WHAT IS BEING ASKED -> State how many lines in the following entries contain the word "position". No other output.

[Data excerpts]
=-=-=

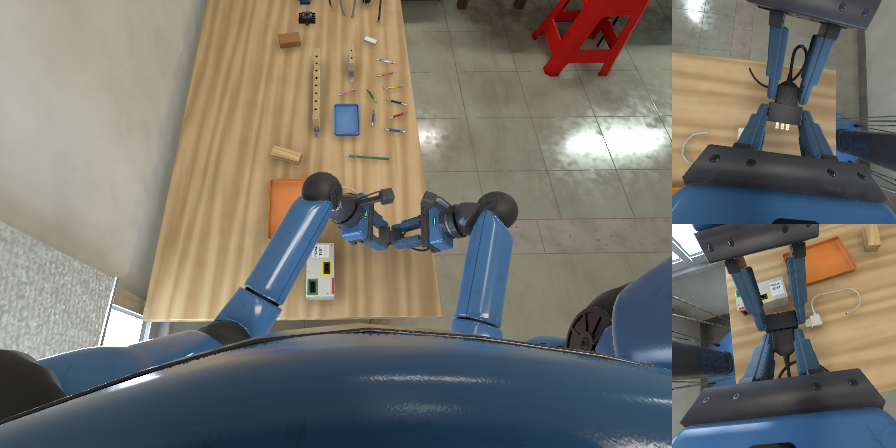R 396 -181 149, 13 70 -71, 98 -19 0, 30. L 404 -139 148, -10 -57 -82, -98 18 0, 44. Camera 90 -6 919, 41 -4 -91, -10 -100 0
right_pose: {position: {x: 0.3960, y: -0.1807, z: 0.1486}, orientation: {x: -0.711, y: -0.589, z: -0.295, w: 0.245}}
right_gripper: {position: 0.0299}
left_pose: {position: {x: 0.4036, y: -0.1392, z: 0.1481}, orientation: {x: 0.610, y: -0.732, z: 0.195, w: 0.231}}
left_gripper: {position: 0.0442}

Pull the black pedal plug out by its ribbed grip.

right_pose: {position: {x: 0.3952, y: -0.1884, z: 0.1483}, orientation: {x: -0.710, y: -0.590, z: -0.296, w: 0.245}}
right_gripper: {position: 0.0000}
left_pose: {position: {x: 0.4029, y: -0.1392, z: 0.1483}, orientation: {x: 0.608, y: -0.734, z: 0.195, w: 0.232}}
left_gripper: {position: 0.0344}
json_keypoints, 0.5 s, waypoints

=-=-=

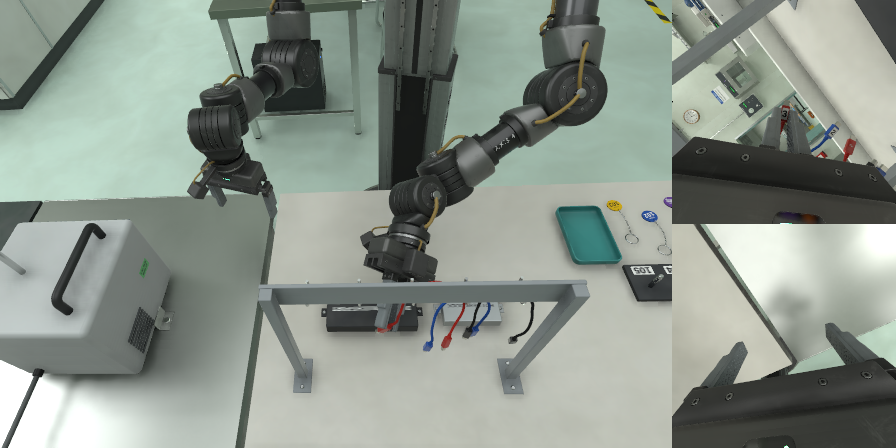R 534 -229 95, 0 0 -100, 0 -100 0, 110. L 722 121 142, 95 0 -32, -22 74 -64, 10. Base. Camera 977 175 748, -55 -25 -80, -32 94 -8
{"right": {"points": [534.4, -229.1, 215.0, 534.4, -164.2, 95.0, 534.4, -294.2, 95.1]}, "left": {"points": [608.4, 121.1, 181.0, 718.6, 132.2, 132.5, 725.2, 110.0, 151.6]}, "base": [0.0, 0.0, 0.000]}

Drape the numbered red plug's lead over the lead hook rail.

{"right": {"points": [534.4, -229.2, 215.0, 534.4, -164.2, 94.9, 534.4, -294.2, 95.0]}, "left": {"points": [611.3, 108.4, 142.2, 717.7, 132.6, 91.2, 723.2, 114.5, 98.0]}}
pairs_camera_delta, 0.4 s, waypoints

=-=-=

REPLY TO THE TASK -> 8